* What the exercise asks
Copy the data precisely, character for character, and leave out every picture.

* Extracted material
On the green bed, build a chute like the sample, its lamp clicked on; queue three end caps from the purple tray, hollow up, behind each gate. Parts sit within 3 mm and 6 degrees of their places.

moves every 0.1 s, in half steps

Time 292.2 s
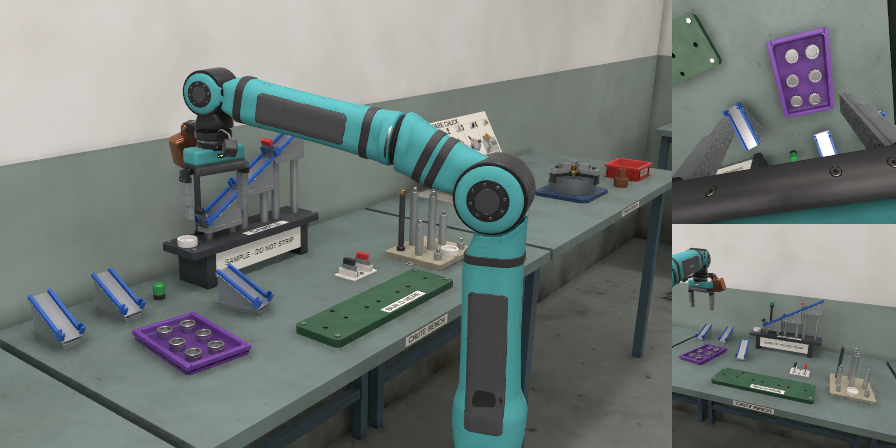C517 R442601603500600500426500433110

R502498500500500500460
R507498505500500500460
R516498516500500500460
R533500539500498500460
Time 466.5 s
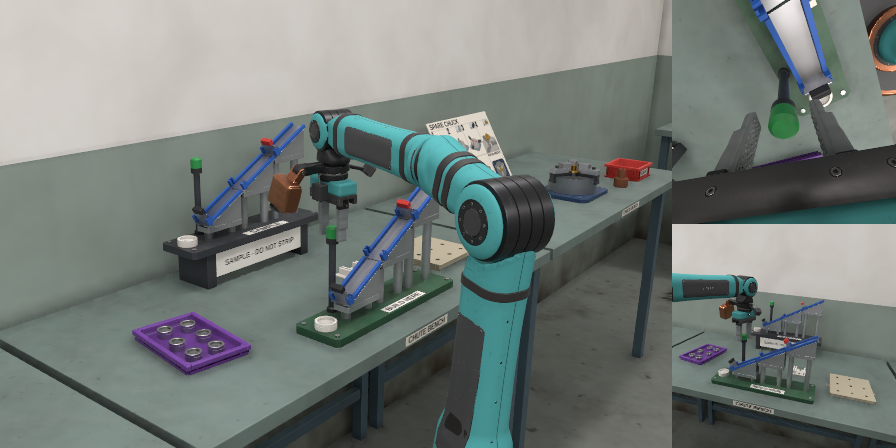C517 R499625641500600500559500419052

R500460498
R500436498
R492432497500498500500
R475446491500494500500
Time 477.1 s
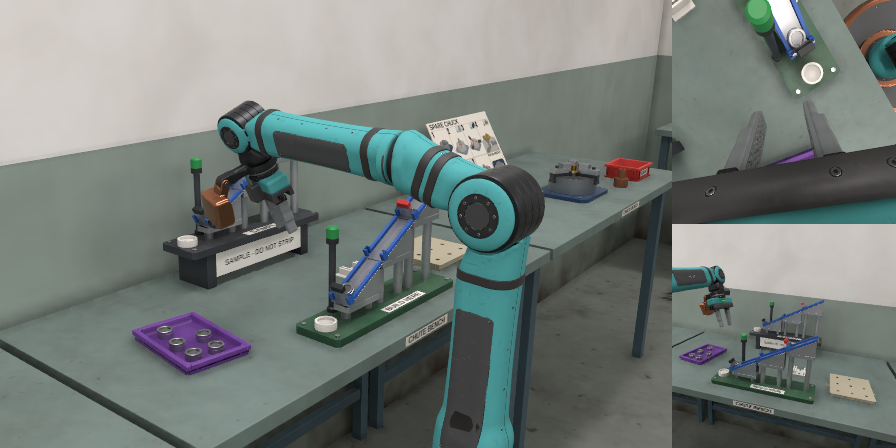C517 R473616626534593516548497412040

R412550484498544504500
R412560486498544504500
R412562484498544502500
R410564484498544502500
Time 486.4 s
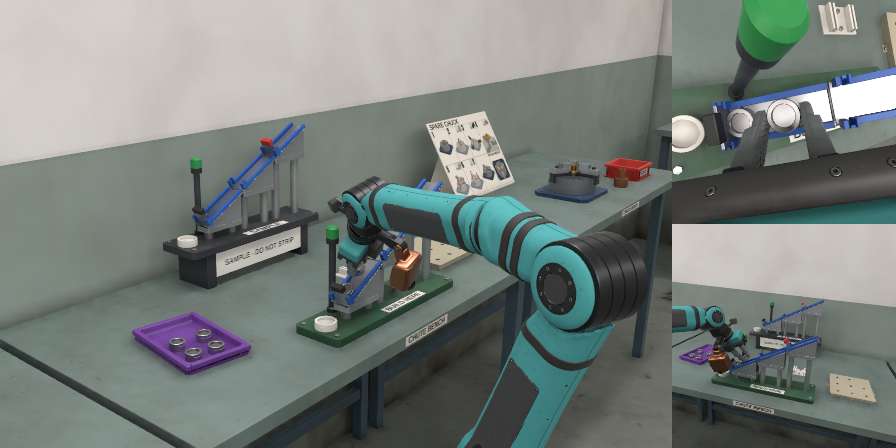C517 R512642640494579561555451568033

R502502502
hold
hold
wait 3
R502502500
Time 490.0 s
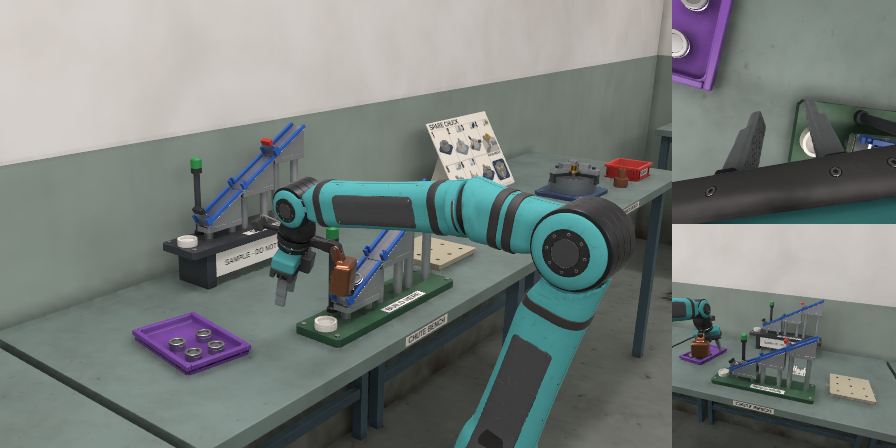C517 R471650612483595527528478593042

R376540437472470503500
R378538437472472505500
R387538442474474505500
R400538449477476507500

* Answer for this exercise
On the green bed, build a chute like the sample, its lamp clicked on; queue three end caps from the purple tray, hollow up, behind each gate. Parts sit within 3 mm and 6 degrees of their places.

moves every 0.1 s, in half steps

Time 292.2 s
C517 R442601603500600500426500433110

R502498500500500500460
R507498505500500500460
R516498516500500500460
R533500539500498500460
Time 466.5 s
C517 R499625641500600500559500419052

R500460498
R500436498
R492432497500498500500
R475446491500494500500
Time 477.1 s
C517 R473616626534593516548497412040

R412550484498544504500
R412560486498544504500
R412562484498544502500
R410564484498544502500
Time 486.4 s
C517 R512642640494579561555451568033

R502502502
hold
hold
wait 3
R502502500
Time 490.0 s
C517 R471650612483595527528478593042

R376540437472470503500
R378538437472472505500
R387538442474474505500
R400538449477476507500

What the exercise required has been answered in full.